文章目录

  • Hadoop系列文章目录
  • 一、介绍
  • 1、快照介绍
  • 2、快照作用
  • 3、HDFS快照功能
  • 二、使用及验证
  • 1、快照功能开启
  • 2、快照功能禁用
  • 3、快照操作相关命令
  • 4、HDFS Snapshot使用
  • 1)、开启指定目录快照功能
  • 2)、创建快照
  • 3)、Web页面浏览快照
  • 4)、重命名快照
  • 5)、列出HDFS集群所有开启快照功能的目录
  • 6)、快照间差异比较
  • 7)、比较快照差异
  • 8)、删除快照
  • 9)、删除开启快照功能的目录


一、介绍

1、快照介绍

快照(Snapshot)是数据存储的某一时刻的状态记录;与备份不同,备份(Backup)则是数据存储的某一个时刻的副本。
HDFS Snapshot快照是整个文件系统或某个目录在某个时刻的镜像。
该镜像并不会随着源目录的改变而进行动态的更新。

2、快照作用

  • 数据恢复
    对重要目录进行创建snapshot的操作,当用户误操作时,可以通过snapshot来进行相关的恢复操作
  • 数据备份
    使用snapshot来进行整个集群或者某些目录、文件的备份
    管理员以某个时刻的snapshot作为备份的起始结点,然后通过比较不同备份之间差异性,来进行增量备份
  • 数据测试
    可以临时的为用户针对要操作的数据来创建一个snapshot,然后让用户在对应的snapshot上进行相关的实验和测试

3、HDFS快照功能

  • HDFS快照不是数据的简单拷贝,只做差异的记录
  • 对于大多不变的数据,你所看到的数据其实是当前物理路径所指的内容,而发生变更的inode数据才会被快照额外拷贝,也就是所说的差异拷贝
  • inode指索引节点,用来存放文件及目录的基本信息,包含时间、名称、拥有者、所在组等
  • HDFS快照不会复制datanode中的块,只记录了块列表和文件大小
  • HDFS快照不会对常规HDFS操作产生不利影响,修改记录按逆时针顺序进行,因此可以直接访问当前数据。通过从当前数据中减去修改来计算快照数据

二、使用及验证

1、快照功能开启

HDFS中可以针对整个文件系统或者某个目录创建快照,但是创建快照的前提是相应的目录开启快照的功能。如果针对没有启动快照功能的目录创建快照则会报错。

#启用快照功能:
hdfs dfsadmin -allowSnapshot /testsnapshot

[alanchan@server1 ~]$ hadoop fs -ls /testsnapshot
[alanchan@server1 ~]$ hadoop fs -createSnapshot  /testsnapshot test_snapshot
createSnapshot: Directory is not a snapshottable directory: /testsnapshot
[alanchan@server1 ~]$ hdfs dfsadmin -allowSnapshot /testsnapshot
Allowing snapshot on /testsnapshot succeeded
[alanchan@server1 ~]$ hadoop fs -createSnapshot  /testsnapshot test_snapshot
Created snapshot /testsnapshot/.snapshot/test_snapshot

2、快照功能禁用

HDFS中可以针对已经开启快照功能的目录进行禁用。禁用的前提是该目录的所有快照已经被删除。

#禁用快照功能:
hdfs dfsadmin -disallowSnapshot  /testsnapshot

3、快照操作相关命令

createSnapshot 创建快照
deleteSnapshot 删除快照
renameSnapshot 重命名快照
lsSnapshottableDir 列出可以快照目录列表
snapshotDiff 获取快照差异报告

[alanchan@server1 ~]$ hadoop dfs
WARNING: Use of this script to execute dfs is deprecated.
WARNING: Attempting to execute replacement "hdfs dfs" instead.
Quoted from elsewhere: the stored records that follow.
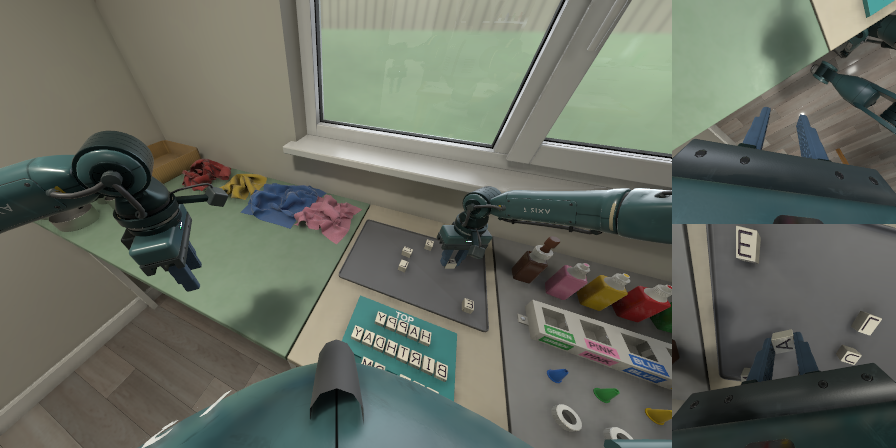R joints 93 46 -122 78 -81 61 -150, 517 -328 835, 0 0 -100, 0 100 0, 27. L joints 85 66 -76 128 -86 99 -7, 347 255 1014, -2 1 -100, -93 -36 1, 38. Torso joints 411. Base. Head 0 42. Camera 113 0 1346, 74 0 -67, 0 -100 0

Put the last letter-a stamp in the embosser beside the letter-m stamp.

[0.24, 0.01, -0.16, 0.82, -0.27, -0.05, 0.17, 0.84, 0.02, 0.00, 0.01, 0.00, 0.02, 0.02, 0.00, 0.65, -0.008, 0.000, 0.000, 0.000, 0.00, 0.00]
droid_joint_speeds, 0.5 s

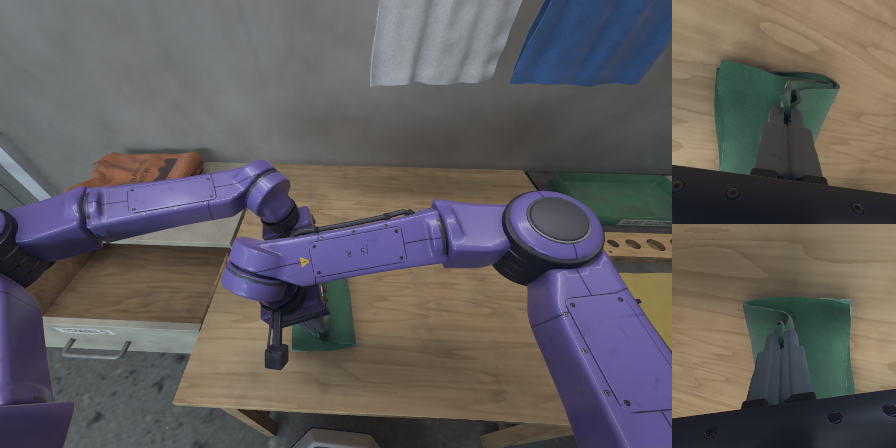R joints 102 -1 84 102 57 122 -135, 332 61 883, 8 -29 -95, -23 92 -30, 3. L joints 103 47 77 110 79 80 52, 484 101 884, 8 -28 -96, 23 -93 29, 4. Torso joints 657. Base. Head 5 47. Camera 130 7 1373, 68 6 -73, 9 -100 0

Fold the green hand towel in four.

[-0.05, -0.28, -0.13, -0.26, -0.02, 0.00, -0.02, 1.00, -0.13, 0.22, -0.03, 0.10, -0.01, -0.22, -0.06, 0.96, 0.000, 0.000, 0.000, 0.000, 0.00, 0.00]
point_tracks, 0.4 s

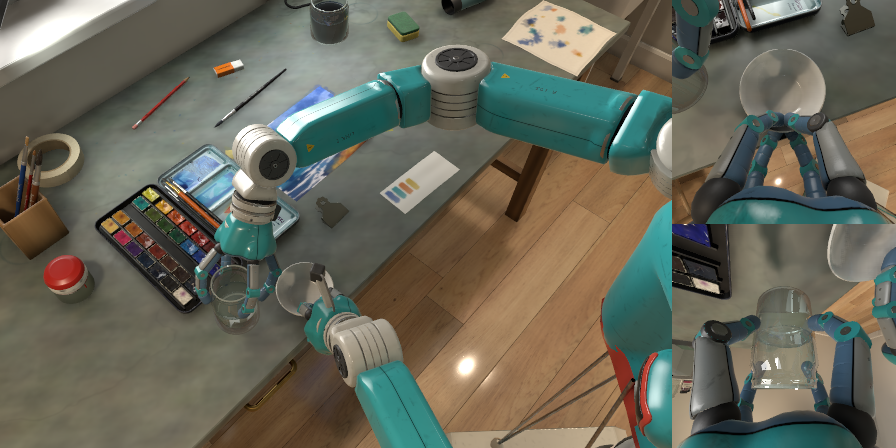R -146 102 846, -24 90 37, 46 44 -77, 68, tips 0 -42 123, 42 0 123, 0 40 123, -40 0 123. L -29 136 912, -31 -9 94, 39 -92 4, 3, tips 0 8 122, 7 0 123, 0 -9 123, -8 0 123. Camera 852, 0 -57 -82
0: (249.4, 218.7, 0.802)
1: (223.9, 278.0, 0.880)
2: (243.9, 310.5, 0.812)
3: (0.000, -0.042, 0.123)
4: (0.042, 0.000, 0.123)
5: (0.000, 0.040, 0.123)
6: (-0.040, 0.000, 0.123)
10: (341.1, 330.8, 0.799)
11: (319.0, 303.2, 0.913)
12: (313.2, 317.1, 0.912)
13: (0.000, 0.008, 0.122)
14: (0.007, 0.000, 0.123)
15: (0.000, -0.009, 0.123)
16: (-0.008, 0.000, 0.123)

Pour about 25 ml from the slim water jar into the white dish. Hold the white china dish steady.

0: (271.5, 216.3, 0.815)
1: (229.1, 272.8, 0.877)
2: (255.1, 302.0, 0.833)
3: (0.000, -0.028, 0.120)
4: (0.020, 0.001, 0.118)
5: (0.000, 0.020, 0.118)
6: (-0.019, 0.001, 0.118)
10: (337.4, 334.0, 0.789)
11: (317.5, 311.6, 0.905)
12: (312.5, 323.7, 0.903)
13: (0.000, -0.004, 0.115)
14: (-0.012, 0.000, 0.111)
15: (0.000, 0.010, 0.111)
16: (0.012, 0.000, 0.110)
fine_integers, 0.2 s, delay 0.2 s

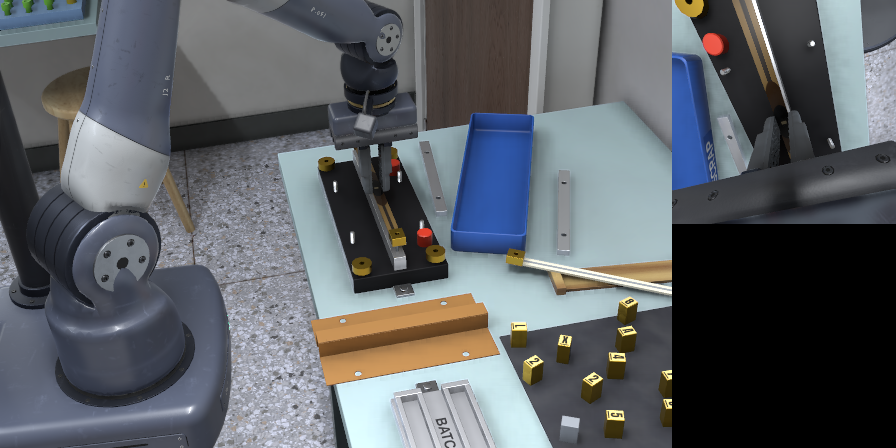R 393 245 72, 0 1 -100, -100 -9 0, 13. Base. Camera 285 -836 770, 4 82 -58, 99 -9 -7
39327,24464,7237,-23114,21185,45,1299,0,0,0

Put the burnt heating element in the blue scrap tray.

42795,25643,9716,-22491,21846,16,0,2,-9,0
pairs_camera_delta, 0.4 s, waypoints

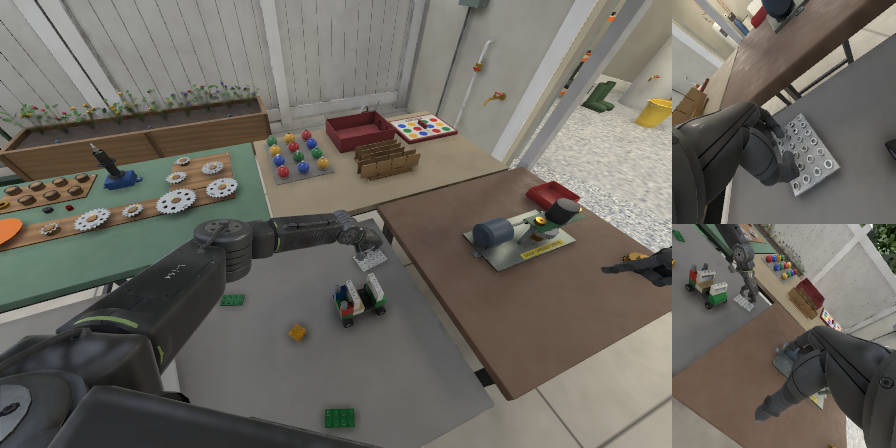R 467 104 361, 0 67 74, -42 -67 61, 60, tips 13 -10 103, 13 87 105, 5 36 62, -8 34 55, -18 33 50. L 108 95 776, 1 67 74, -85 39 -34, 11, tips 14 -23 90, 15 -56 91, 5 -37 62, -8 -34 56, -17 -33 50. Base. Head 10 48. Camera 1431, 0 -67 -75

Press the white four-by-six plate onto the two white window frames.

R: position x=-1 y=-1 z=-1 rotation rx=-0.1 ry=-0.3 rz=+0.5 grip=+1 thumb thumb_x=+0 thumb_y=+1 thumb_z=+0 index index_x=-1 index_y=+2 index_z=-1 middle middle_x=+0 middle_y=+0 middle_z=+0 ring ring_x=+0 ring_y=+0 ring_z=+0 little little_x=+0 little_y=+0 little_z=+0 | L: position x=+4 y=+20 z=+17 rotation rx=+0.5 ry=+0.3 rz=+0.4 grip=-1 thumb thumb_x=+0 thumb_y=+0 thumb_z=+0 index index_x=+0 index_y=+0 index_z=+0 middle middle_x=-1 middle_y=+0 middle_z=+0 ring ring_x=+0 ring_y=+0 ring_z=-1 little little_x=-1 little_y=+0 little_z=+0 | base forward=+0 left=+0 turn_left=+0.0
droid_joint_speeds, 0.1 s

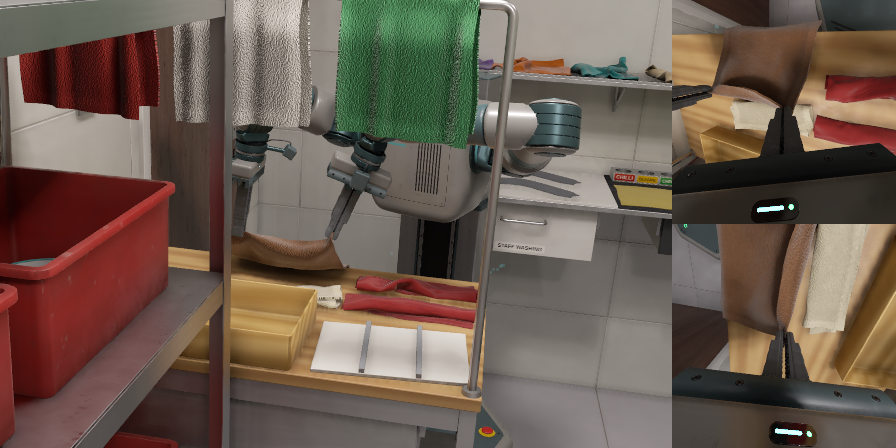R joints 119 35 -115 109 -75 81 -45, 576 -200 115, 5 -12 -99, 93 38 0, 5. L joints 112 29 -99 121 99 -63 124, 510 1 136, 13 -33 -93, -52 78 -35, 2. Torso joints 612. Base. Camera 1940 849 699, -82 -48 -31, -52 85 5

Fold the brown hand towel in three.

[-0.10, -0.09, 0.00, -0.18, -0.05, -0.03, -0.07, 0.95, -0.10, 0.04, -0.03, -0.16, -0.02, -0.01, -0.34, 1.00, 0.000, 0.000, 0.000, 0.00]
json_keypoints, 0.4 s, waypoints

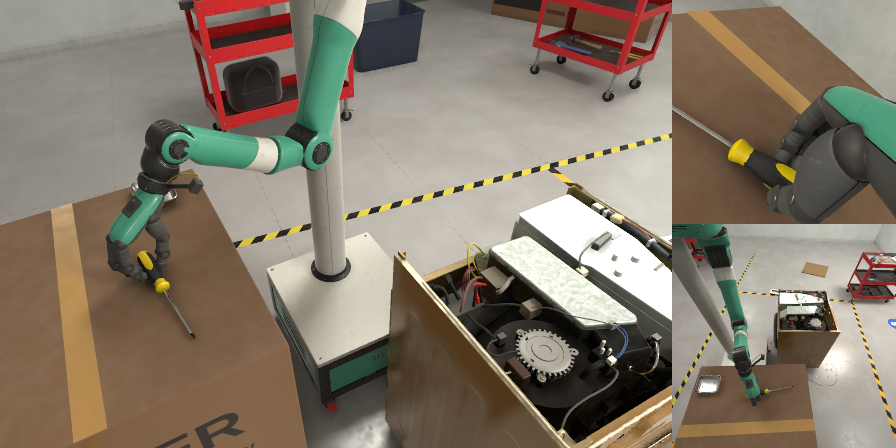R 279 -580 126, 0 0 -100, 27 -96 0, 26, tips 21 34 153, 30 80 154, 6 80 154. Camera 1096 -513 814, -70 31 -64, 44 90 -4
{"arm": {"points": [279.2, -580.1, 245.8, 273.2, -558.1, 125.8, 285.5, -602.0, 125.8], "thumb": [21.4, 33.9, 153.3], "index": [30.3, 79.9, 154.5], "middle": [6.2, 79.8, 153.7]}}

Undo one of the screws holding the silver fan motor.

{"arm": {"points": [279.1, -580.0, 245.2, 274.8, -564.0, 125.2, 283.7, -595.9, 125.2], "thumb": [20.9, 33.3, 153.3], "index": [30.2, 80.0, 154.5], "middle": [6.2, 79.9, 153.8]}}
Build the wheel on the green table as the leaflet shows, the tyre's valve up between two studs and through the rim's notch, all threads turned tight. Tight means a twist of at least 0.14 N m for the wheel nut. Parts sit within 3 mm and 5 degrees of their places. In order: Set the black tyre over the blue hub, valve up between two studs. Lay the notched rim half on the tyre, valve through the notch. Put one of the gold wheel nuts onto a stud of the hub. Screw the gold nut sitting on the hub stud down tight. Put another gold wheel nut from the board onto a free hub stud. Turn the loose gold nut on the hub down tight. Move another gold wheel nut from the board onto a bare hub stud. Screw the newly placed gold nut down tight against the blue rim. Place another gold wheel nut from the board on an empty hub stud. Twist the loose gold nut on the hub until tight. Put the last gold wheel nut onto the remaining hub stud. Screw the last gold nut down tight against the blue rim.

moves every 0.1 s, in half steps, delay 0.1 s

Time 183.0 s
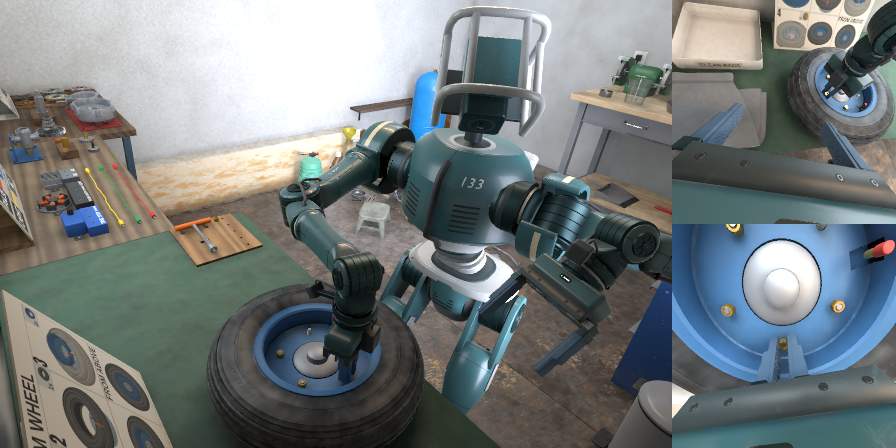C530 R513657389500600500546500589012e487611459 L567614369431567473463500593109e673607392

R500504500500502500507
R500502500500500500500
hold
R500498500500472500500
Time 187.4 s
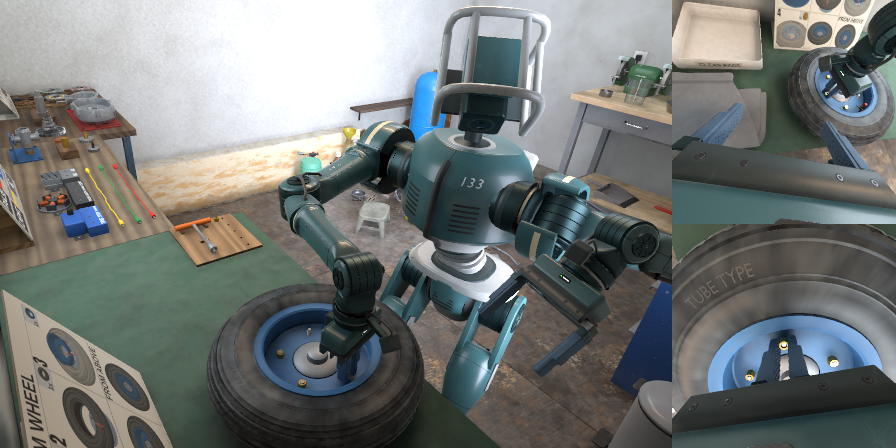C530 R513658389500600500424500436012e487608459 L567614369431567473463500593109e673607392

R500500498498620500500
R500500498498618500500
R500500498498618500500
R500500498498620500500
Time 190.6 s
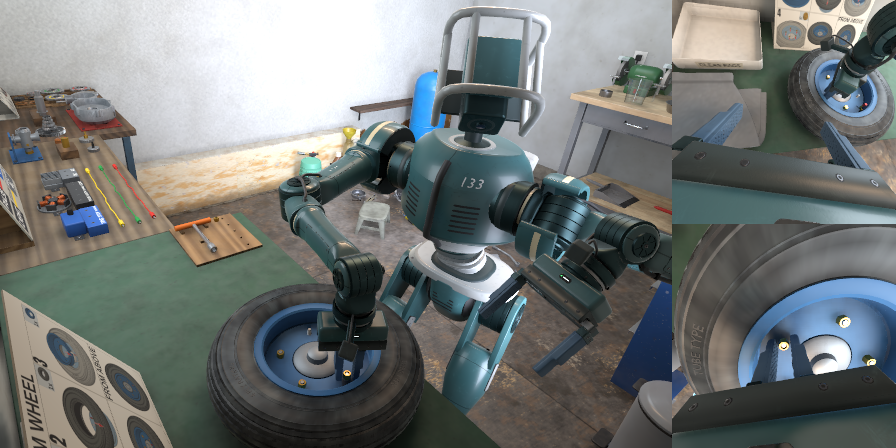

Usage: hadoop fs [generic options]
...
        [-createSnapshot <snapshotDir> [<snapshotName>]]
        [-deleteSnapshot <snapshotDir> <snapshotName>]
        [-renameSnapshot <snapshotDir> <oldName> <newName>]
...
command [genericOptions] [commandOptions]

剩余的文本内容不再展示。